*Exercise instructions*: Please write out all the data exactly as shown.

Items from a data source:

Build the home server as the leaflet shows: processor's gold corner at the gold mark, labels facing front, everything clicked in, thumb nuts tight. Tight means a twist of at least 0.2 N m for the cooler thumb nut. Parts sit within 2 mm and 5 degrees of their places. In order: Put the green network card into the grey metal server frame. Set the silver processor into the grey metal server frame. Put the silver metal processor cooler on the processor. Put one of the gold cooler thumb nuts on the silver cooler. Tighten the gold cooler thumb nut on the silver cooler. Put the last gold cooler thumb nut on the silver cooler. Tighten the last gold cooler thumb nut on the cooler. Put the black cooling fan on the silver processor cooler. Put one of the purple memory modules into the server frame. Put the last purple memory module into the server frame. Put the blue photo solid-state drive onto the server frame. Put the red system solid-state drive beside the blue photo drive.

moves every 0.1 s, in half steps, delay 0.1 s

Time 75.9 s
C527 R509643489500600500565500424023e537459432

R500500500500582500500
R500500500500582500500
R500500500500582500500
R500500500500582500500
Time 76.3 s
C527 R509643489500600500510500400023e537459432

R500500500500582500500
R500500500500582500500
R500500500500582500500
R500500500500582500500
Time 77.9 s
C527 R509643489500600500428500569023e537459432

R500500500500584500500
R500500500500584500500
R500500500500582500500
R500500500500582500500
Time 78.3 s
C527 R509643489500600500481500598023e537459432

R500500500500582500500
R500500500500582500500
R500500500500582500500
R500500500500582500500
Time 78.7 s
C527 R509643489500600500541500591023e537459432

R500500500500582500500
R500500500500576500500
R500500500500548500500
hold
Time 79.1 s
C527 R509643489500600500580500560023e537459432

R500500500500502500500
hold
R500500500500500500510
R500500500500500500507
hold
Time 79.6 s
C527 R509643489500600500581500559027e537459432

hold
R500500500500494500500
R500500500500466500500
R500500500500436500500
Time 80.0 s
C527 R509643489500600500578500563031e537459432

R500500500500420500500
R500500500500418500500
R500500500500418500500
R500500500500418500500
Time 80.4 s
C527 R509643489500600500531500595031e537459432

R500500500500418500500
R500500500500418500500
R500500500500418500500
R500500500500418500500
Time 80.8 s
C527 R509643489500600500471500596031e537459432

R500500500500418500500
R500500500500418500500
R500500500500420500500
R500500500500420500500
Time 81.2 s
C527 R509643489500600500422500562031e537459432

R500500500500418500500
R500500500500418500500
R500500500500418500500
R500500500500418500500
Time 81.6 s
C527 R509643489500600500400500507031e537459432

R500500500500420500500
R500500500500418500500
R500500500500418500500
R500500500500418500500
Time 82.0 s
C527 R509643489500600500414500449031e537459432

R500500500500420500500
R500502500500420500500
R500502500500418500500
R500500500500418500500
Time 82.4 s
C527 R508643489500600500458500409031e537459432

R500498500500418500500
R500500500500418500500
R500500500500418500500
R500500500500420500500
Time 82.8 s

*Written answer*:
Build the home server as the leaflet shows: processor's gold corner at the gold mark, labels facing front, everything clicked in, thumb nuts tight. Tight means a twist of at least 0.2 N m for the cooler thumb nut. Parts sit within 2 mm and 5 degrees of their places. In order: Put the green network card into the grey metal server frame. Set the silver processor into the grey metal server frame. Put the silver metal processor cooler on the processor. Put one of the gold cooler thumb nuts on the silver cooler. Tighten the gold cooler thumb nut on the silver cooler. Put the last gold cooler thumb nut on the silver cooler. Tighten the last gold cooler thumb nut on the cooler. Put the black cooling fan on the silver processor cooler. Put one of the purple memory modules into the server frame. Put the last purple memory module into the server frame. Put the blue photo solid-state drive onto the server frame. Put the red system solid-state drive beside the blue photo drive.

moves every 0.1 s, in half steps, delay 0.1 s

Time 75.9 s
C527 R509643489500600500565500424023e537459432

R500500500500582500500
R500500500500582500500
R500500500500582500500
R500500500500582500500
Time 76.3 s
C527 R509643489500600500510500400023e537459432

R500500500500582500500
R500500500500582500500
R500500500500582500500
R500500500500582500500
Time 77.9 s
C527 R509643489500600500428500569023e537459432

R500500500500584500500
R500500500500584500500
R500500500500582500500
R500500500500582500500
Time 78.3 s
C527 R509643489500600500481500598023e537459432

R500500500500582500500
R500500500500582500500
R500500500500582500500
R500500500500582500500
Time 78.7 s
C527 R509643489500600500541500591023e537459432

R500500500500582500500
R500500500500576500500
R500500500500548500500
hold
Time 79.1 s
C527 R509643489500600500580500560023e537459432

R500500500500502500500
hold
R500500500500500500510
R500500500500500500507
hold
Time 79.6 s
C527 R509643489500600500581500559027e537459432

hold
R500500500500494500500
R500500500500466500500
R500500500500436500500
Time 80.0 s
C527 R509643489500600500578500563031e537459432

R500500500500420500500
R500500500500418500500
R500500500500418500500
R500500500500418500500
Time 80.4 s
C527 R509643489500600500531500595031e537459432

R500500500500418500500
R500500500500418500500
R500500500500418500500
R500500500500418500500
Time 80.8 s
C527 R509643489500600500471500596031e537459432

R500500500500418500500
R500500500500418500500
R500500500500420500500
R500500500500420500500
Time 81.2 s
C527 R509643489500600500422500562031e537459432

R500500500500418500500
R500500500500418500500
R500500500500418500500
R500500500500418500500
Time 81.6 s
C527 R509643489500600500400500507031e537459432

R500500500500420500500
R500500500500418500500
R500500500500418500500
R500500500500418500500
Time 82.0 s
C527 R509643489500600500414500449031e537459432

R500500500500420500500
R500502500500420500500
R500502500500418500500
R500500500500418500500
Time 82.4 s
C527 R508643489500600500458500409031e537459432

R500498500500418500500
R500500500500418500500
R500500500500418500500
R500500500500420500500
Time 82.8 s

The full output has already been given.